Packaged in boxes, the remains were returned to Accomarca on Wednesday where, in the presence of grieving relatives at the town hall, they were placed into individual small white coffins bearing the victim's name.

They were then taken to the local church by loved ones where they remained for a two-day vigil ahead of their final journey to the small cemetery outside the village.

"The pain in my heart can never be healed. What were my mother and my siblings guilty of?" Teofilia Ochoa told AFP, after accompanying six coffins into the church.

A relative touches the remains of a victim of the Accomarca massacre, carried out in 1985, after the bodies were excavated, identified and given new coffins Ernesto BENAVIDES AFP

"They lined them all up, put them in three houses and opened fire with gunshots and bombs and set them on fire. Everyone was screaming, it was awful," said the 49-year-old, who carries around with her a black and white photograph of her mother.

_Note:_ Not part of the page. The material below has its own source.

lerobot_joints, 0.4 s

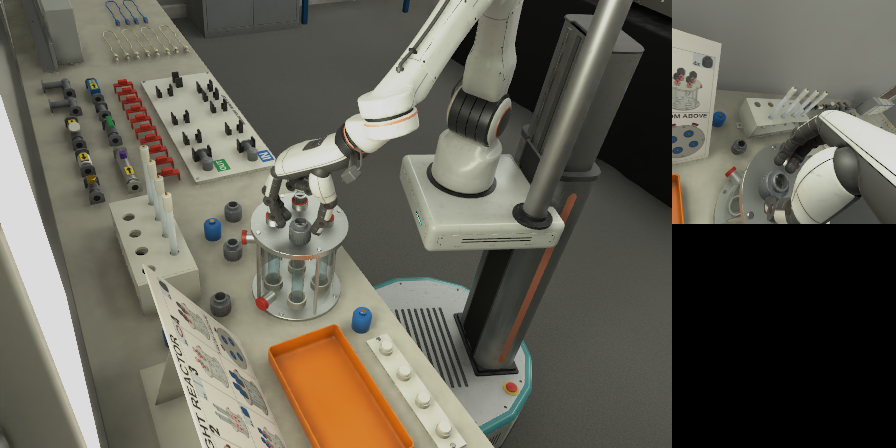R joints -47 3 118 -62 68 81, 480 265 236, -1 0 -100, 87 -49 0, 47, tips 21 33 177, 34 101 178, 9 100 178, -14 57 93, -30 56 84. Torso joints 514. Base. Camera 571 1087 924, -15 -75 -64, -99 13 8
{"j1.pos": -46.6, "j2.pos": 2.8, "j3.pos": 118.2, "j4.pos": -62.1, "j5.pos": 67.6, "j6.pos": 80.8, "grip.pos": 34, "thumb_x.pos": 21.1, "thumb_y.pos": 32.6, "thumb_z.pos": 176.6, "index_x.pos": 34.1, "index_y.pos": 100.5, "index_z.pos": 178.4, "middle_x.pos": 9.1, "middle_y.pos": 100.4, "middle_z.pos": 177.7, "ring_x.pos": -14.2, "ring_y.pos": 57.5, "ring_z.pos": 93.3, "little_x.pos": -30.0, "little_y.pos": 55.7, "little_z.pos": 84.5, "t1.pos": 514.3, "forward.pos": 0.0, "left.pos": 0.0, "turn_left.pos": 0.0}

Ochoa managed to escape the massacre by fleeing into the countryside.

'Emotional impact'

"It's sad to lose your loved ones in this way and to cry for 37 years at their memories," Tenencia Gamboa, 60, who lost her mother and brothers aged eight and 11, told AFP.

"It's a huge sadness, there's no other way of describing it," added Maura Quispe, 52, whose pregnant mother and six-year-old sister were killed.

Psychologists have been sent to the Andean village of Accomarca to help relatives deal with the experience of receiving their the remains of their loved ones Ernesto BENAVIDES AFP

Around 20 children were among the victims, murdered in cold blood with their parents.

The exact number of victims is not known, but authorities say there were at least 69, of whom 42 have been identified.

"We experts have listed the Accomarca case as one of the most complex and emblematic," forensic anthropologist Lucio Condori told AFP.

"Among the remains we have body parts, pieces of legs, thorax ... there are few complete skulls."

Psychologists have been sent to the village to provide support due to "the emotional impact of seeing the collection of their relatives' (bones)," Milagros Quiroz, from the justice ministry, told AFP.

Peru's judiciary began investigating the massacre in 2002 and around a dozen soldiers have since been convicted.

Known as the "Butcher of the Andes", Hurtado, 60, began a 23-year prison sentence in 2006, having been extradited from the United States where he had fled.

"Many children can give their parents a Christian burial, but some children are still waiting because there are pieces (of bone) that have not yet been identified," explained Accomarca mayor Fernando Ochoa, whose grandmother was killed in the massacre.

Not far from the Accomarca cemetery, at the summit of a mountain, several towers remain visible that were once part of an army barracks from where the military could keep an eye on the area.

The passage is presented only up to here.